El “padre Antoñito” solía recorrer a caballo las quintas de la zona y hasta se lo veía seguido montado en la Plaza de Mayo cada vez que visitaba la Catedral Metropilitana. Pero su figura se había tornado popular por su decidido apego al trabajo social en favor de los sectores más postergados.
El nombre destacado del teólogo que fuera arzobispo de la ciudad de Buenos Aires y primer obispo de La Plata resalta en el arco de entrada al barrio, una suerte de vistosa antesala del paisaje interior, que se aprecia desde el portón: senderos cortados por un bulevar desbordado de pinos, tipas y palmeras, casas de ladrillo a la vista, zócales, tejados y aleros de rojo intenso, ventanas recubiertas por celosías verdes y paredes blancas, todo enmarcado por jardines y enormes macetas cubiertas de plantas.
Puertas adentro, la vida transcurre tan relajada como lo sugiere el conjunto natural, en armonía con las líneas pintoresquistas francesas asignadas a las viviendas de una o dos plantas por el arquitecto francés Carlos Cucullú Curuchet.

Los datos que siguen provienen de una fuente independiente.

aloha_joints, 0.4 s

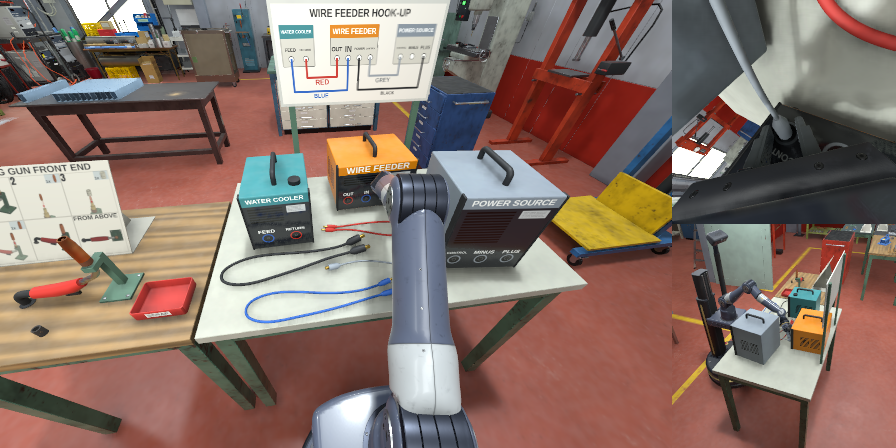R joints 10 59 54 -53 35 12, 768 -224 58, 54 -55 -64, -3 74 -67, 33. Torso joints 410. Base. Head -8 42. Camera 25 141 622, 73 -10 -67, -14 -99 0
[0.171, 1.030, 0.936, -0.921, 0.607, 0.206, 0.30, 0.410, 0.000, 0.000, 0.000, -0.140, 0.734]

La tradición por seguir aferrados a su barrio que respetan a rajatabla varias de dlas familias fundacionales tuvo un mojón decisivo en los años ’60, cuando las autoridades de Acción Católica ofrecieron en venta las propiedades a sus inquilinos y varios moradores pudieron cumplir el sueño d ella casa propia a través de créditos con cuotas muy accesibles de la cooperativa El Hogar Obrero, vinculada al Parido Socialista desde 1905.
Ese espíritu solidario prendió entre los pobladores y aún hoy se transmite entre los vecinos. Se desprende de sus propios relatos -trasmitidos a dos voces con algún inoportuno loro o un pájaro carpintero desprendido de la copa de un árbol- cuando revelan el desafío de afrontar las dificultades que les impone la actual coyuntura.
Imperdible
A unas siete cuadras del barrio Espinoza, camino a La Boca por la avenida Iriarte, la rica historia social y deportiva del club Sportivo Barracas demanda detenerse para indagar los orígenes y la trayectoria der esa institución señera, fundada en 1913 por un grupo de inmigrantes progresistas agrupados en la Sociedad Italiana Conde de Cavour, popularmente conocida como “La Cavour”.

Remo, pelota paleta y fútbol fueron las actividades que atraían especialmente a los vecinos de esta zona entonces semirrural en los primeros tiempos. El proyecto con fines netamente solidarios recibió un impulso decisivo cuando Sportivo Barracas se fusionó con el club Riachuelo, cuya cancha atraía multitudes en la esquina dde Iriarte y Santa Elena.
Los hitos del pasado de Sportivo Barracas registran al atleta Juan Carlos Zabala -ganador de la medalla de oro en los Juegos Olímpicos de Los Ángeles en 1932- entre sus más célebres representantes y el reconocimiento del gol “olímpico”, conseguido por primera vez por el futbolista argentino Cesáreo Onzari en la cancha del Sportivo, durante un partido amistoso entre la Selección local y su par de Uruguay, en 1924.